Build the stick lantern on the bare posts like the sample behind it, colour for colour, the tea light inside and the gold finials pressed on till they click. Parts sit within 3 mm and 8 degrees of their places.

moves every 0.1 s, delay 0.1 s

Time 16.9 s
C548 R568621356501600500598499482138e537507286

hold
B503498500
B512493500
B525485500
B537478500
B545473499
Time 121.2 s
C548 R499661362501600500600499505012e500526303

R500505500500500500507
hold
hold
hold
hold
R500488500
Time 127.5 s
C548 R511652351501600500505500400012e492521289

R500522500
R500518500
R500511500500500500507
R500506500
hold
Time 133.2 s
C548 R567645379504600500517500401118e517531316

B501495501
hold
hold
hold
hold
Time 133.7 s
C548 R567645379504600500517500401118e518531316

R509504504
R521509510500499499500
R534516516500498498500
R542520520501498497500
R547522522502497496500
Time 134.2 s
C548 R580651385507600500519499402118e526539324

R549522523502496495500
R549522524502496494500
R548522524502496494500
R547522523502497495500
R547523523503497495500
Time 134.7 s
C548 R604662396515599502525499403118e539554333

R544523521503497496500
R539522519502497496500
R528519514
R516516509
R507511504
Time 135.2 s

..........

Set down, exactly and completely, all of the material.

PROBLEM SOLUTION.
Build the stick lantern on the bare posts like the sample behind it, colour for colour, the tea light inside and the gold finials pressed on till they click. Parts sit within 3 mm and 8 degrees of their places.

moves every 0.1 s, delay 0.1 s

Time 16.9 s
C548 R568621356501600500598499482138e537507286

hold
B503498500
B512493500
B525485500
B537478500
B545473499
Time 121.2 s
C548 R499661362501600500600499505012e500526303

R500505500500500500507
hold
hold
hold
hold
R500488500
Time 127.5 s
C548 R511652351501600500505500400012e492521289

R500522500
R500518500
R500511500500500500507
R500506500
hold
Time 133.2 s
C548 R567645379504600500517500401118e517531316

B501495501
hold
hold
hold
hold
Time 133.7 s
C548 R567645379504600500517500401118e518531316

R509504504
R521509510500499499500
R534516516500498498500
R542520520501498497500
R547522522502497496500
Time 134.2 s
C548 R580651385507600500519499402118e526539324

R549522523502496495500
R549522524502496494500
R548522524502496494500
R547522523502497495500
R547523523503497495500
Time 134.7 s
C548 R604662396515599502525499403118e539554333

R544523521503497496500
R539522519502497496500
R528519514
R516516509
R507511504
Time 135.2 s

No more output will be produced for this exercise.